Additionally, perhaps you have never built a team before, but the value of a potential employee extends beyond their year-to-year output. If, for example, I have great confidence that a currently junior hire will output ~$1M of value over a four year period than I am willing to overpay that first year as they grow and develop.

This isn't going anywhere interesting and I am uninterested in continuing the conversation further. Have a nice day :)

(There is a certain irony to me about this back and forth. A large portion of my personal time is spent volunteering in an organization that agitates for unions and other forms of direct action aimed at tackling the gross inequity of this society head-on. You're clearly keyed in to a real and present problem, but rather than suggest any solutions you've decided to whinge ineffectively about... developer salaries?)

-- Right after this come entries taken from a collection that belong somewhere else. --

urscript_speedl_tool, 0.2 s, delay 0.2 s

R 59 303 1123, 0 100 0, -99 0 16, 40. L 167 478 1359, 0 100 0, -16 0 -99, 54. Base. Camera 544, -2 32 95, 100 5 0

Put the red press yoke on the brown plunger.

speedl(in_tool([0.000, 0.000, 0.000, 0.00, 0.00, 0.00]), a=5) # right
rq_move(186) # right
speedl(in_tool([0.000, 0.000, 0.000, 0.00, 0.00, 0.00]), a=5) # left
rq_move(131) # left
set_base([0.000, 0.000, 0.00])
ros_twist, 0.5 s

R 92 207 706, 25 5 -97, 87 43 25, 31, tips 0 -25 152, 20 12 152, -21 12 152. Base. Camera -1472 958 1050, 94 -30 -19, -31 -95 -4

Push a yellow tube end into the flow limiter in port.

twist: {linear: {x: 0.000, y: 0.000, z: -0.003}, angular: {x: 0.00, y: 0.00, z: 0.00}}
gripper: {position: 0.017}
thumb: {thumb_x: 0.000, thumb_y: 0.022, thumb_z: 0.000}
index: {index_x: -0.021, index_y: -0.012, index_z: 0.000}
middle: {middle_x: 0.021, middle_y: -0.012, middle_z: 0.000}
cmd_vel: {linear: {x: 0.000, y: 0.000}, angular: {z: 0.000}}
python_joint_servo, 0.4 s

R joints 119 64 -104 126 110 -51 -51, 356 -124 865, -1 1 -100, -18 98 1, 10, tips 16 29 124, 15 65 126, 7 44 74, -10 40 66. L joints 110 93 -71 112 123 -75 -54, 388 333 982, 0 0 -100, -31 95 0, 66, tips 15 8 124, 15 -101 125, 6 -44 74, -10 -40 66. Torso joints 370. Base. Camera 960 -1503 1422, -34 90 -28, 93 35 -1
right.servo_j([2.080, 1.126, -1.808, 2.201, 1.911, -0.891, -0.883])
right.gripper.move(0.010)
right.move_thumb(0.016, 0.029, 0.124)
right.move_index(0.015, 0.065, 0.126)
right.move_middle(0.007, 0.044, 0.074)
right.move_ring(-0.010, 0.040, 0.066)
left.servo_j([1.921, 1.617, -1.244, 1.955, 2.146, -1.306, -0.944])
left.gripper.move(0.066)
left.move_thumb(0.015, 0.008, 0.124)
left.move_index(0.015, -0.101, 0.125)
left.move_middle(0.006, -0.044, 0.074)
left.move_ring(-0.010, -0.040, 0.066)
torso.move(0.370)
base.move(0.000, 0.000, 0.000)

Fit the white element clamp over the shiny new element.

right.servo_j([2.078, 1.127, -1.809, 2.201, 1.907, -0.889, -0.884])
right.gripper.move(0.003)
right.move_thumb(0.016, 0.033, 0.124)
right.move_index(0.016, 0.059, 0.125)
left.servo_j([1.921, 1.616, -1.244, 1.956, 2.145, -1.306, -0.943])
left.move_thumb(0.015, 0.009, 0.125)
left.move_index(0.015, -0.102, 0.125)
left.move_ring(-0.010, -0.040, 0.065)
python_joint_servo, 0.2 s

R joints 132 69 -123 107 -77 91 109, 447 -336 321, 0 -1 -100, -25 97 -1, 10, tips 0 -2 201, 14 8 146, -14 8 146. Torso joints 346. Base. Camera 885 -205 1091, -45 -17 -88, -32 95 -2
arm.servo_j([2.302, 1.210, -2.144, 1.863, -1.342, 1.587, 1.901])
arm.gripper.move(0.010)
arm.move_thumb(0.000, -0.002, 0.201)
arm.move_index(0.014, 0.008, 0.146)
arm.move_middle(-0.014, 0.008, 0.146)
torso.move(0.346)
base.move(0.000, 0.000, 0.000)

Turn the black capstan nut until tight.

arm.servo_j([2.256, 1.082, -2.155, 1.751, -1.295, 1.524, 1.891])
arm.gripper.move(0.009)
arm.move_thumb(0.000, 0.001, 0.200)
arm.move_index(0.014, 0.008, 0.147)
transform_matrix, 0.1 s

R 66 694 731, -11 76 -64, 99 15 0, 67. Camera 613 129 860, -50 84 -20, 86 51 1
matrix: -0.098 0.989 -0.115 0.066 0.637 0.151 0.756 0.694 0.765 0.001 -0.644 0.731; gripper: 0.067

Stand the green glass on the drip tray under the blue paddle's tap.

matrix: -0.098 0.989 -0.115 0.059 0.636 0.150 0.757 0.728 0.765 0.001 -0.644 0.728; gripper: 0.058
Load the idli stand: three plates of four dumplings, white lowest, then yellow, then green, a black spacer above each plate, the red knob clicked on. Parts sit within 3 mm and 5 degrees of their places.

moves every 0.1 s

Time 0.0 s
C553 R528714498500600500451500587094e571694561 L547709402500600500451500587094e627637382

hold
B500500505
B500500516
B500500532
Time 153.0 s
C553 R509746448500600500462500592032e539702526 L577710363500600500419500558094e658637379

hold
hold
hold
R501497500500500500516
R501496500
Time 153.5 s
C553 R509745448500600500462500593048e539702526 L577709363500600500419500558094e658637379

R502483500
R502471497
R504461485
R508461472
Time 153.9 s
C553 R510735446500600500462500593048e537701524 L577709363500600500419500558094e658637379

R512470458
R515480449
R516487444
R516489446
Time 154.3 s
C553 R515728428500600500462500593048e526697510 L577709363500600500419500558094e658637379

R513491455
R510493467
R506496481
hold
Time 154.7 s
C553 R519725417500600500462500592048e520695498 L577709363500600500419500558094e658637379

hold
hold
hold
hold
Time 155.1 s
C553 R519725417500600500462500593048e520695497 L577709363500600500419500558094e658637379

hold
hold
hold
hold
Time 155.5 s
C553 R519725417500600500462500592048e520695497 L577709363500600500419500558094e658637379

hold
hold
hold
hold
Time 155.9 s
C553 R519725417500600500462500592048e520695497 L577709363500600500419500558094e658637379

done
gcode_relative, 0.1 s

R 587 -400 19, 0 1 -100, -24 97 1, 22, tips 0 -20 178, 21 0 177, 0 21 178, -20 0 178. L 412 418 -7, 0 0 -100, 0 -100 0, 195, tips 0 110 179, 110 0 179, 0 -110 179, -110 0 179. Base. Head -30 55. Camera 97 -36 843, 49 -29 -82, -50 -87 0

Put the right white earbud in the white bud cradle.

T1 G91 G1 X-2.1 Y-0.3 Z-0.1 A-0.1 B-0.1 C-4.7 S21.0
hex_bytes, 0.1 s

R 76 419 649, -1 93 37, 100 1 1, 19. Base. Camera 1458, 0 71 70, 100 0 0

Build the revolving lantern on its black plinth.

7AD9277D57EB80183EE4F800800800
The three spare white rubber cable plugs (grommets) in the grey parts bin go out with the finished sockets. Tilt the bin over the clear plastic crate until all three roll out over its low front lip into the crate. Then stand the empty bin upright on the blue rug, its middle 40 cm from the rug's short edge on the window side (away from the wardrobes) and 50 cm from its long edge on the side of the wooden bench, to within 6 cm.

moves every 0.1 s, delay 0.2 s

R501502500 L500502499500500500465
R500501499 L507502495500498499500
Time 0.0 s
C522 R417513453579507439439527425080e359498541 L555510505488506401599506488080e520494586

For the companies in question, the senior engineers making bigger contributions are earning $400k+.
Some day, the money people will figure out that there are lots of experienced talent outside the SV bubble.
>teachers and nurses are actually starving

Citation needed.

[flagged]
None of those links support your claim that teachers and nurses are starving. Having a relatively low income (according to polls!) does not mean you are dying on the streets due to malnutrition. Taking a second job does not mean the alternative is peril. I could take a second job to afford a better Ferrari but that does not mean I can't afford a car. Try again.
Are you sure? Because it sure sounds like you disagree that these people deserve to be making large sums of money and then also not be appreciative of it. I would call that placing blame.